Surg Gynecol Obstet. 1993 Sep;177(3):215-22.

PMID:8356492
Abstract

Advances in the understanding of the pathophysiologic factors of acute pancreatitis, combined with several recent technologic breakthroughs, have led to the establishment of infected pancreatic necrosis as the most common, the most severe and the most lethal of the infectious complications of acute pancreatitis.
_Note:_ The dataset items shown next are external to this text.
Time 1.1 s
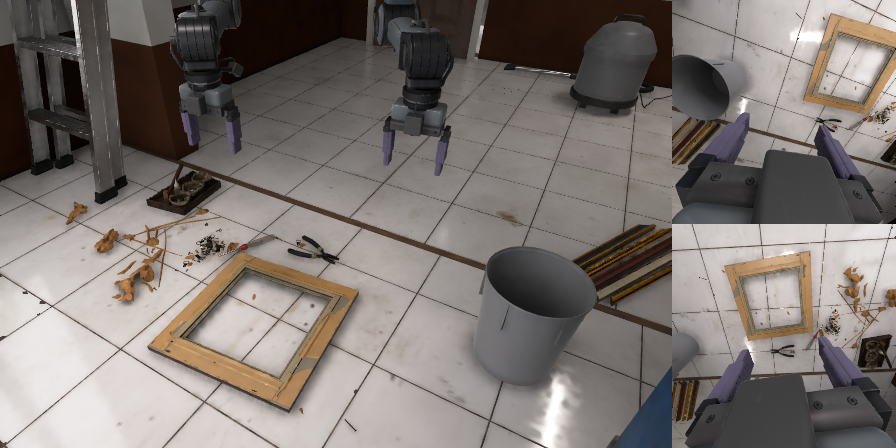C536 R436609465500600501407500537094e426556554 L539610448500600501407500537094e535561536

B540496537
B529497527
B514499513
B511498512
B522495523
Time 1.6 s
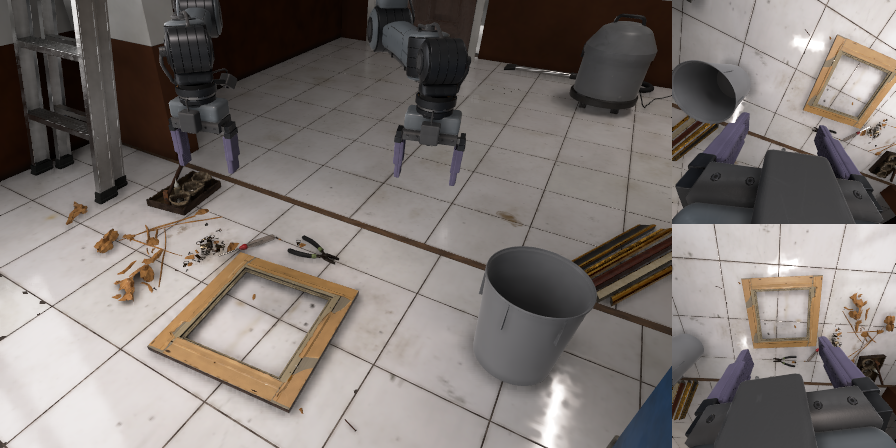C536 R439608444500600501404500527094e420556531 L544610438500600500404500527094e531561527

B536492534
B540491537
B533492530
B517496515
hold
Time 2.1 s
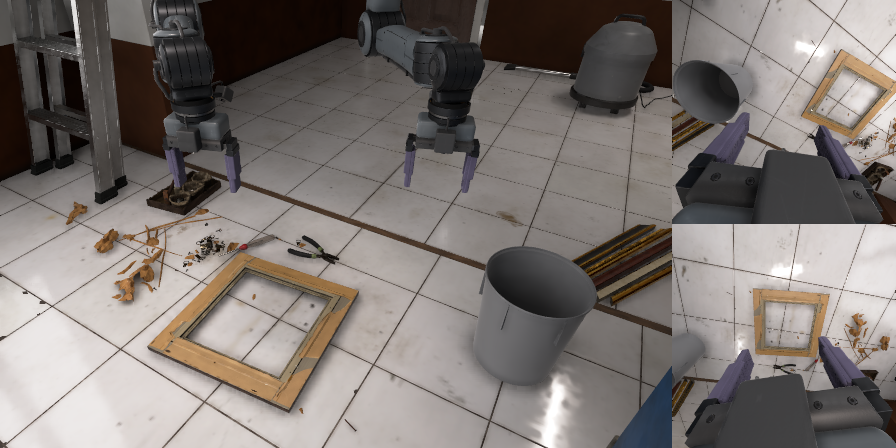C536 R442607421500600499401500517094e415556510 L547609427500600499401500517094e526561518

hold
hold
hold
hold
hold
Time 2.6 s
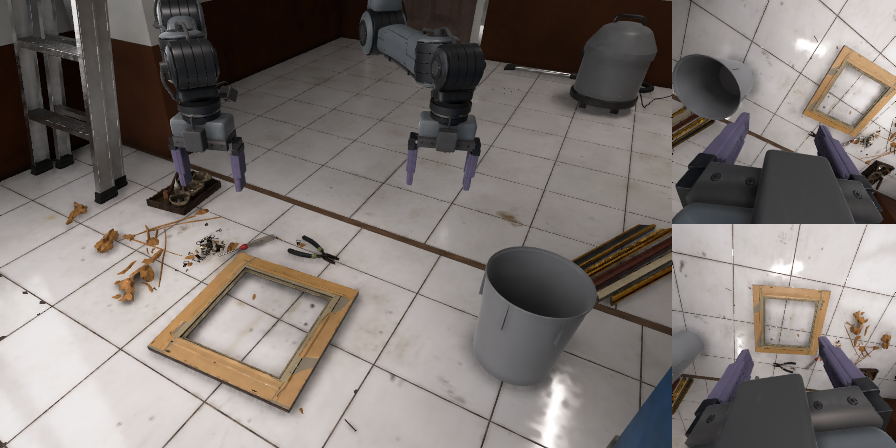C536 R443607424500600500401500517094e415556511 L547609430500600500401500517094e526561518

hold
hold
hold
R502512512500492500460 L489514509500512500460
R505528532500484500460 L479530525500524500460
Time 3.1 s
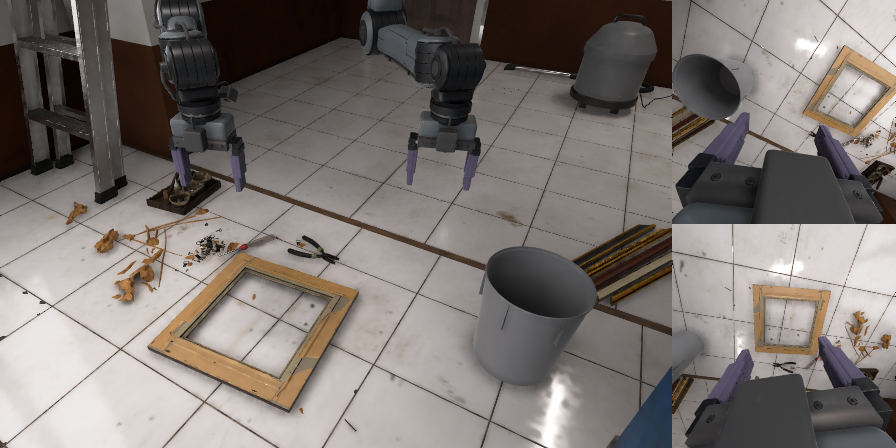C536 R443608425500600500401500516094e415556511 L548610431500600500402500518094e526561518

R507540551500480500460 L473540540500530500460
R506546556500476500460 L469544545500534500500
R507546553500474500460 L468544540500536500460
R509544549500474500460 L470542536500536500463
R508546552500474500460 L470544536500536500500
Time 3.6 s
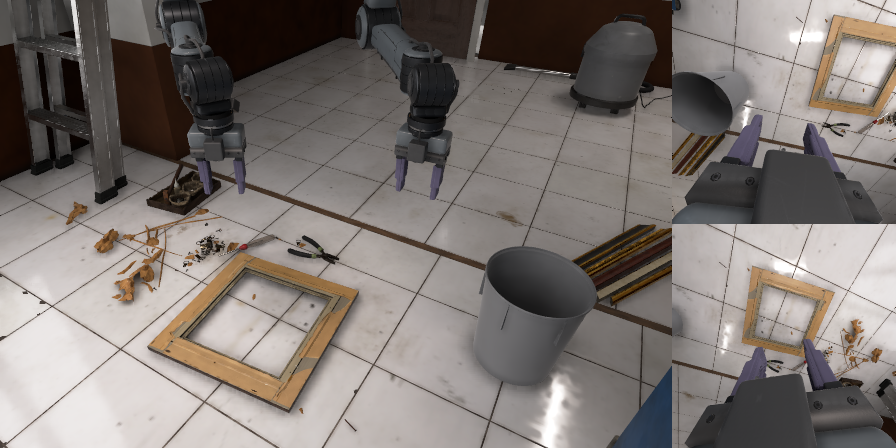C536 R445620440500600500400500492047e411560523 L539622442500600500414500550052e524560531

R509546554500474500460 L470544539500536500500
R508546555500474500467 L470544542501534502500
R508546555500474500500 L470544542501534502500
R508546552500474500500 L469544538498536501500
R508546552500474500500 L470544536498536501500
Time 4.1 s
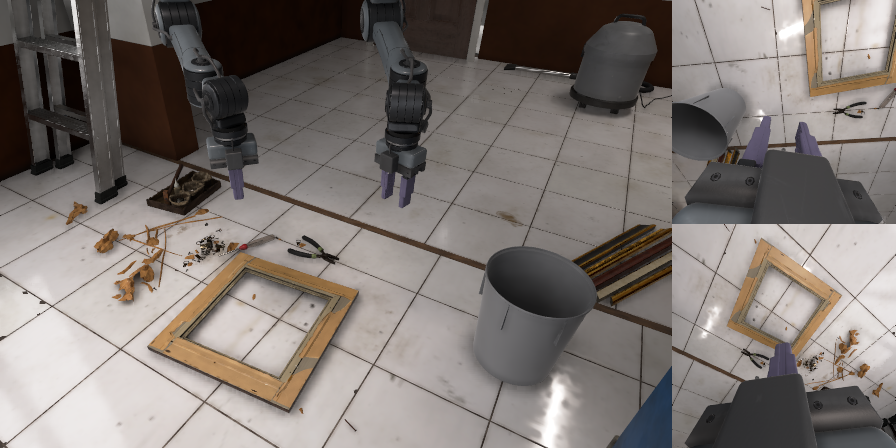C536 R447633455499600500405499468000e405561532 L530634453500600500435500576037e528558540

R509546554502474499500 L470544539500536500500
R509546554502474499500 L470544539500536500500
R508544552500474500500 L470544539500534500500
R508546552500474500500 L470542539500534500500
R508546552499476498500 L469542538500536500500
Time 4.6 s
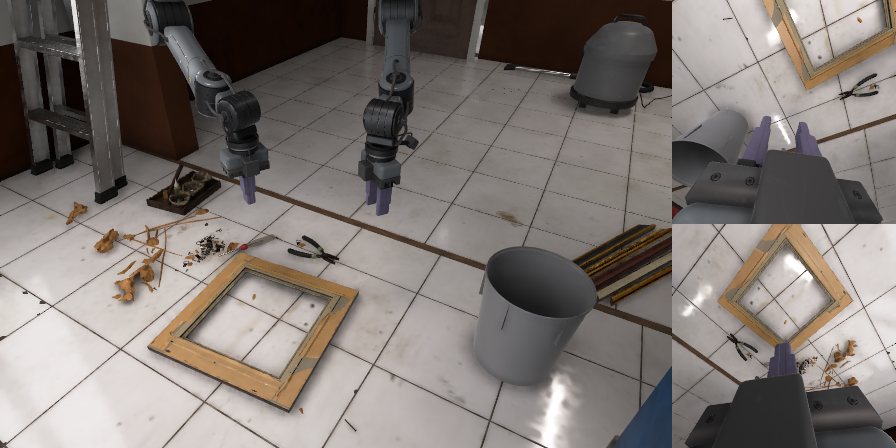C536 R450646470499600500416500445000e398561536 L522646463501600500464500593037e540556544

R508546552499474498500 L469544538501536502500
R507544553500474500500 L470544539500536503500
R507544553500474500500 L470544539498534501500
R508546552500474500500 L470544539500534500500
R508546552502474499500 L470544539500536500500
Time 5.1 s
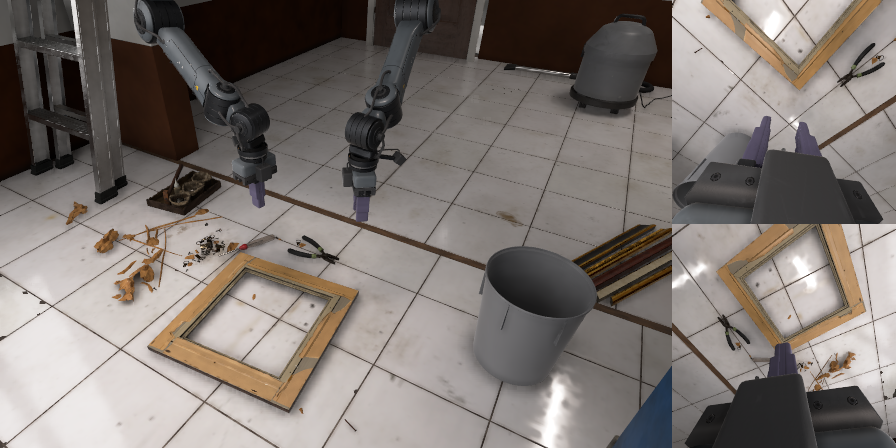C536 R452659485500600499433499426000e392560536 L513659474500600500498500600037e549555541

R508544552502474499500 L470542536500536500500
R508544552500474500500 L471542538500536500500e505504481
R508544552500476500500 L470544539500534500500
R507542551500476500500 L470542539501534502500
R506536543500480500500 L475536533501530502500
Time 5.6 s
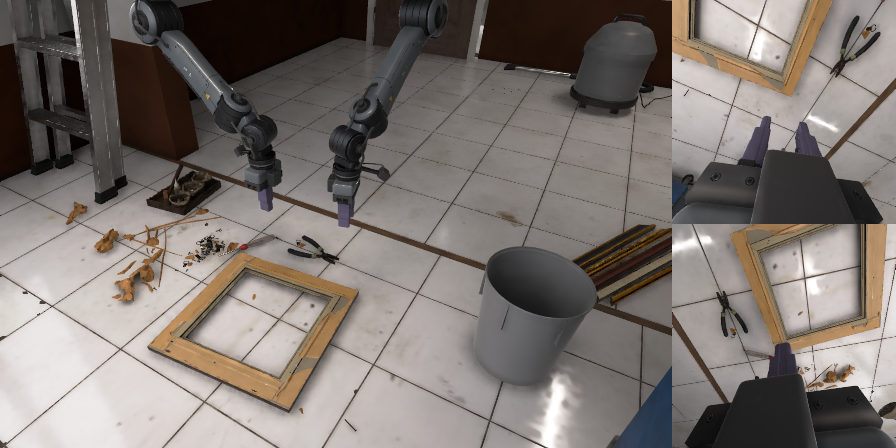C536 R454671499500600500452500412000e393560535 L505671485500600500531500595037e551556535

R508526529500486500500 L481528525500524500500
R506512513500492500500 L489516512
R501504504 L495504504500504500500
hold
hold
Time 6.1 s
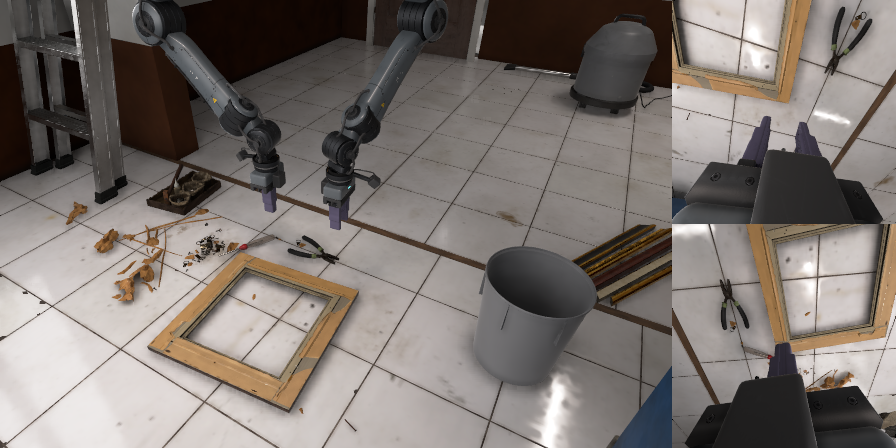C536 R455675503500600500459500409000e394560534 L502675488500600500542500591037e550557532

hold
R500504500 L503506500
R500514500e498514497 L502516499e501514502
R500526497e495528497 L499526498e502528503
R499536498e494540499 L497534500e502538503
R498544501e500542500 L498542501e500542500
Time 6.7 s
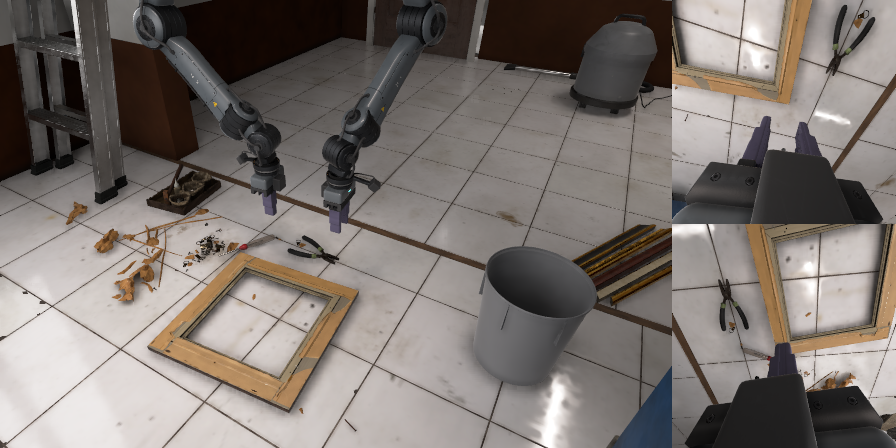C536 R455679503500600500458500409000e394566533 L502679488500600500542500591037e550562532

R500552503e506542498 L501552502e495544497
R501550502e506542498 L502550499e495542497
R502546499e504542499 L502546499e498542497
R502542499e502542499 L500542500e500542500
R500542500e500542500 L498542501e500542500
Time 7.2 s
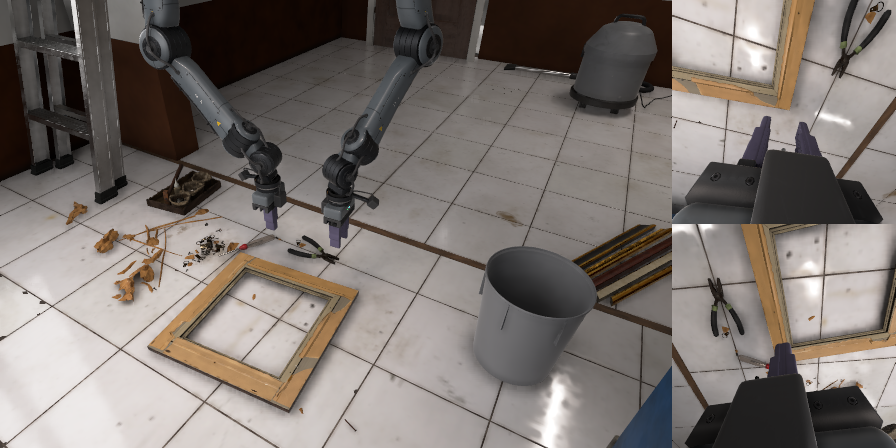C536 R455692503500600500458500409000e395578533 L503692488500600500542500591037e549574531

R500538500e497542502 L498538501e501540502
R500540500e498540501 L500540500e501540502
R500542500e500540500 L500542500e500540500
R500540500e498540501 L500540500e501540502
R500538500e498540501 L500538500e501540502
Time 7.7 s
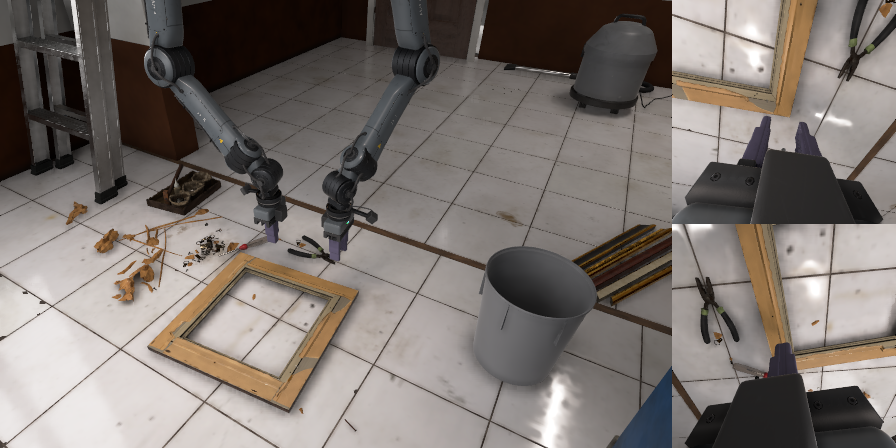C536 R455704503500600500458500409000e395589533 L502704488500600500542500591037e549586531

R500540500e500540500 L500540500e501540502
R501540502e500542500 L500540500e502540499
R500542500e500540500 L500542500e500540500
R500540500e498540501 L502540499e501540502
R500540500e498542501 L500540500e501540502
In this report, a single institutional experience in the surgical management of infected pancreatic necrosis during a 15 year period is chronicled. Using open drainage with scheduled abdominal re-explorations, the overall mortality rate was 15 percent in 71 consecutive patients with infected pancreatic necrosis. In the most recent 25 instances, sequential re-explorations were performed until retroperitoneal granulation occurred, at which time the abdomen was closed over lesser sac lavage catheters. Compared with the original 46 patients permitted to heal entirely by secondary intention, patients undergoing delayed secondary closure and lavage had a significant decrease during the hospitalization period (48.8 versus 30.1 days; p < 0.05), without a significant change in the mortality rate. In the most recent patients, dynamic pancreatography and fine needle aspiration bacteriologic factors were accurate in the preoperative prediction of pancreatic necrosis and microbial infection in 95 and 97 percent of the patients, respectively. Preoperative endoscopic retrograde cholangiopancreatography demonstrated leakage of contrast material from necrotic pancreatic ducts in seven of eight patients, while postoperative pancreatograms revealed abrupt truncation or other abnormalities in 11 of 13 patients. These observations establish that necrotizing pancreatitis involves pancreatic parenchyma as well as peripancreatic adipose tissue. Open drainage with contingent secondary closure and high volume lavage deserves a place in the management of patients with extensive infected pancreatic necrosis.

摘要

对急性胰腺炎病理生理因素认识的进展,再加上近期的几项技术突破,使得感染性胰腺坏死成为急性胰腺炎最常见、最严重且最致命的感染并发症。在本报告中,记录了一家机构在15年期间对感染性胰腺坏死进行外科治疗的经验。采用开放引流并定期进行腹部再次探查,71例连续的感染性胰腺坏死患者的总死亡率为15%。在最近的25例中,进行了序贯再次探查,直到腹膜后形成肉芽组织,此时通过较小网膜囊冲洗导管封闭腹部。与最初46例完全通过二期愈合的患者相比,接受延迟二期缝合和冲洗的患者住院时间显著缩短(48.8天对30.1天;p<0.05),死亡率无显著变化。在最近的患者中,动态胰腺造影和细针穿刺细菌学因素分别在95%和97%的患者中对胰腺坏死和微生物感染的术前预测准确。术前内镜逆行胰胆管造影显示8例患者中有7例坏死胰管有造影剂渗漏,而术后胰腺造影显示13例患者中有11例出现突然截断或其他异常。这些观察结果表明,坏死性胰腺炎累及胰腺实质以及胰腺周围脂肪组织。开放引流并适时二期缝合和大量冲洗在广泛感染性胰腺坏死患者的治疗中值得占有一席之地。